Há algum tempo, li O xará. Lembro de uma noite à beira do fogo em Gramado, num inverno de anos atrás, e de como fiquei comovida. Reli o livro para escrever este texto e alguma coisa aconteceu (a vida mesma, creio…), pois a emoção de outrora transformou-se num pranto meio incontrolável na beira da praia no feriado que abriu o mês de fevereiro.
Gosto muito da Jhumpa Lahiri. Acho que a literatura tem a função maravilhosa (e imprescindível) de aproximar os seres humanos de realidades distantes da sua – entramos, em O xará, nas fímbrias mais profundas da vida de uma família indiana vivendo seus medos, seus estranhamentos com a América, sua saudade inquebrantável da família, do país natal, dos costumes arraigados na alma. Eu sou de origem polonesa, nascida em Porto Alegre, mas ainda lembro da estranheza de ver meu avô, que morreu (bem-sucedido na sempre estranha – para ele – América do Sul) sem aprender fluentemente o português. Lembro de como eu o achava curioso, esquisito às vezes, diferente dos outros de uma forma que quase me parecia mágica e que fez dele o meu primeiro personagem. Mas lembro, também, de como, nos recreios escolares, quando eu levava pierogi de lanche (pierogi é um pastel cozido tradicional da cozinha polonesa), incomodavam-me as caras de espanto dos meus colegas de aula. Naqueles recreios, eu me sentia profundamente próxima do meu avô – éramos, ambos, partes de uma mesma história.
O tempo passou e escrevi sobre isso em alguns romances – provavelmente não com a maestria de Lahiri. Neste livro, sempre narrado no presente, vivemos a vida de Ashima e de Ashoke, e acompanhamos o nascimento e a vida de Gógol – e também, com algum distanciamento, de sua irmã, Sonia. Estados Unidos e Índia brigam e dançam e copulam nesta história – que é, mais do que tudo, uma história de amor familiar, de identidade e de estranhamento. Um livro que chega aos leitores da TAG num momento importante da política mundial, talvez, em tempos próximos, uma Ashima acabe mesmo dando à luz em Calcutá, e não no interior dos Estados Unidos.
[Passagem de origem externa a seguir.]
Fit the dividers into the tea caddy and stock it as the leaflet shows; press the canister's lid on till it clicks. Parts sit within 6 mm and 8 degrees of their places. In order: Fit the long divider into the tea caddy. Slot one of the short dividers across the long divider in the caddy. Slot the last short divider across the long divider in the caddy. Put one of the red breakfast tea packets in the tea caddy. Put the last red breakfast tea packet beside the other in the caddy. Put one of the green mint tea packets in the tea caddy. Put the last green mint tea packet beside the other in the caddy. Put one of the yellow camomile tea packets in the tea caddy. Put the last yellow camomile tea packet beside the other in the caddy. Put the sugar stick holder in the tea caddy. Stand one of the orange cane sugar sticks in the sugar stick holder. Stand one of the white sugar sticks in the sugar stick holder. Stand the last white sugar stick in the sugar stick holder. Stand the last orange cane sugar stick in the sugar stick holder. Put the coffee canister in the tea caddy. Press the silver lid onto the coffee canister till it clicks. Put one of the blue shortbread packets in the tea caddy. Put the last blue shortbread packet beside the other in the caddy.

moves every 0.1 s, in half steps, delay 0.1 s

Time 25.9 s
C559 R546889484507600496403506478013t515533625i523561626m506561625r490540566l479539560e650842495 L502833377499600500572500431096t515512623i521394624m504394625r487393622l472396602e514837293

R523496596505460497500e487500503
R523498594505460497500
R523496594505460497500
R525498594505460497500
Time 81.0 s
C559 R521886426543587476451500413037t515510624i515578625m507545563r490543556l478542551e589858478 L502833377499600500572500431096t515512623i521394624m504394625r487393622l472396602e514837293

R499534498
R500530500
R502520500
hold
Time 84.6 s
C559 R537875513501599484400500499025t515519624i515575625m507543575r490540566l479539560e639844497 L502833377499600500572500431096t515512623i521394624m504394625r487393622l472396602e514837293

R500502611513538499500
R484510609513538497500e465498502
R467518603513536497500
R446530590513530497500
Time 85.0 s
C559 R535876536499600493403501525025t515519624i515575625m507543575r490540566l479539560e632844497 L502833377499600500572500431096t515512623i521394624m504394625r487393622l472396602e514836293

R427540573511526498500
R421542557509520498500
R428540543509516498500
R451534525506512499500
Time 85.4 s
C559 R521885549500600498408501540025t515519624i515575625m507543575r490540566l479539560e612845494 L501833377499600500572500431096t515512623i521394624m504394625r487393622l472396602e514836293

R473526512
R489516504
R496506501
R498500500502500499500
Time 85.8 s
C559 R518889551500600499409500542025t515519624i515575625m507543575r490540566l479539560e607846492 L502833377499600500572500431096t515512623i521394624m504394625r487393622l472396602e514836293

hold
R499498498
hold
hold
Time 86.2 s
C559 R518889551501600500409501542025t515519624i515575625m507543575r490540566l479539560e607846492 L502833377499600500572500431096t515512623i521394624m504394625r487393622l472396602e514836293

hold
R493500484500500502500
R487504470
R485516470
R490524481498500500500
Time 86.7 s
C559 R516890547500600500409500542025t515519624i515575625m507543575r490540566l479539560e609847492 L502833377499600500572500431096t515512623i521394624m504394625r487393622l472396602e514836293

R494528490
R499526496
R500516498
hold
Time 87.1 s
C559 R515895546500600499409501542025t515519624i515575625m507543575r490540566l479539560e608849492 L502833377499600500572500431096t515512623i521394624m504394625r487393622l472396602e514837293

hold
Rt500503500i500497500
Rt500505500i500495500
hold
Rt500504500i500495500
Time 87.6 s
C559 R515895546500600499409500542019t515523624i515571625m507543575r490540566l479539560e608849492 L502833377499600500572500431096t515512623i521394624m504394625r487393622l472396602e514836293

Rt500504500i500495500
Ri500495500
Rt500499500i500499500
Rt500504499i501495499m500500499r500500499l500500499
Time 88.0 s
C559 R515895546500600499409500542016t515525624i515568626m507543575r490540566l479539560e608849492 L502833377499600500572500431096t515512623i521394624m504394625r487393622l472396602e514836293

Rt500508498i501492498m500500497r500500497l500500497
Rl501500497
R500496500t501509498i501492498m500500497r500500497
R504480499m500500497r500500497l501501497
Mas voltando à beleza deste romance, O xará é também (e é muito) um livro sobre a vida e os seus movimentos de expansão e contração, porque tudo vai e volta, cresce e diminui para tornar a crescer novamente, num incansável círculo eterno, como um pulmão respirando, como um coração batendo até, por fim, silenciar. Um livro sobre ser estrangeiro, sobre heranças familiares e sobre pertencimento. Como uma vida faz outra vida, um filho, muito provavelmente, virá a desprezar o passado dos seus pais, afastando-se dele porque precisa construir-se a si próprio. Mas, em algum momento, perto ou longe, este afastamento encontrará seu inexorável caminho de volta, de reencontro – somos todos iguais, somos todos incompreendidos, somos todos estrangeiros na vida uns dos outros, mas a gente só descobre isso depois de viajar muito pelos anos.